You might find this laughable but look at the upside. The savings in real estate and the substantial costs of maintaining diplomats across the globe would be immense. The vast palaces for the embassies and the consulates and residences that the government pays for, the cars and the flights and the retainers and the support staff come to a sizeable sum.

Fatoumatta: Just the party circuit and the bill for entertaining would be worth a king’s ransom. However, if one is truly serious, do we need this service and the recorded achievements? For example, former US President Donald Trump showed how diplomats are passé in their present form. He directly called world leaders without letting his embassies know. What would happen if it was genuinely downsized? Diplomatic immunity would be a thing of the past. All those secret pouches and bags would also be open to checks. Diplomats would have to stand in line at airports, and all this reciprocal stuff of this global and exclusive club would be a thing of the past. Even the recalling of the Ambassador in a moment of hostility has lost its edge. So, sure, take him and one empty house, and let us turn it into a hotel. There has to be a balance between exorbitant luxury in a world blasted by poverty and political gain that is not particularly dramatic.

Fatoumatta: President Barrow alone cannot do everything. It is a shame that diplomats do not have international relations knowledge, experience, and public policy. The real shame is the lazy senators who cannot ask the tough questions. How can singing the national anthem and naming state and capital be the questions Gambian diplomats are answering to qualify as representatives of the Gambia in Washington, Berlin, London, Tokyo, China, Cairo, in Vienna? Are they going to be reciting anthems and pledges in those places? A lot is wrong with the Gambia.

A lot! Nevertheless, President Adama Barrow’s nationalist vision for the Gambia can be brought together with global engagement and development through investment and public diplomacy. Public diplomacy and the best Foreign Policy tool– a key instrument of foreign policy, are the official activities of Government, Ministers of Foreign Affairs, diplomatic officers, and specialists in foreign missions abroad, and special delegations to international forums on the rights and interests of the state, its institutions, and citizens abroad. To regain respect through clear and focused leadership, the New Gambia must redefine its public Diplomacy and foreign policy stance.

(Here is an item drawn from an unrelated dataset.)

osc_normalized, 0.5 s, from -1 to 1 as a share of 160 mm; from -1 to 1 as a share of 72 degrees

For example, former President Yahya used Islam to entice “checkbook” diplomacy from the Arab and Gulf States and caught between China using aid and investment to isolate Taiwan using checkbook diplomacy in the Gambia’s foreign policy. Likewise, China’s expanding engagement with Africa, Latin America, and the Caribbean has mainly in the form of massive investment and financial assistance – “checkbook diplomacy” – which contrasts with the emphasis on governance issues like democracy, human rights, corruption, and the rule of law that comes with economic reliance on the European Union and Washington. So what is The Gambia’s foreign policy engagement under President Adama Barrow?

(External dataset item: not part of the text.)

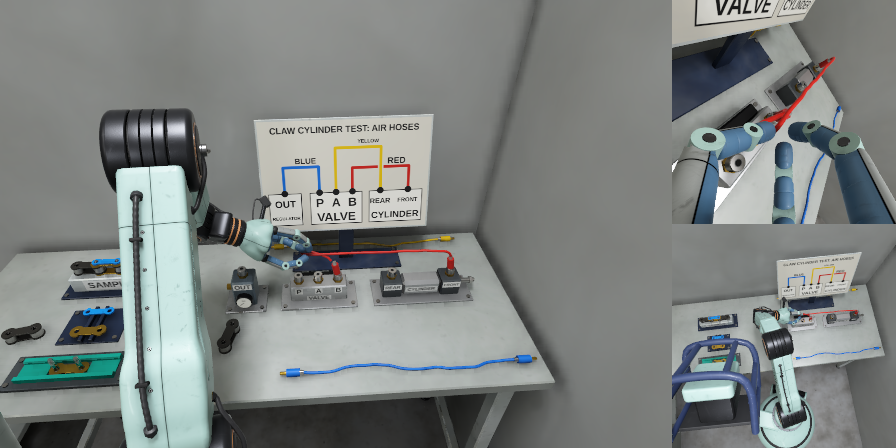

Fatoumatta: When you celebrate your birthday, you do this with friends and family, only inviting them. You would typically never ask people you do not like, for example, your enemies. The situation of a president of a democratic country is much more difficult. He must support his own country and the interests of his country, and he must deal with other countries, dictators, and other regimes. He cannot only deal with countries he likes. To sit with a dictator at a table and find a gentleman’s agreement with them is very hard. You never know if these guys will follow the contracts. However, ignoring them accomplishes nothing and makes the lives of people who live within that dictatorship much more difficult.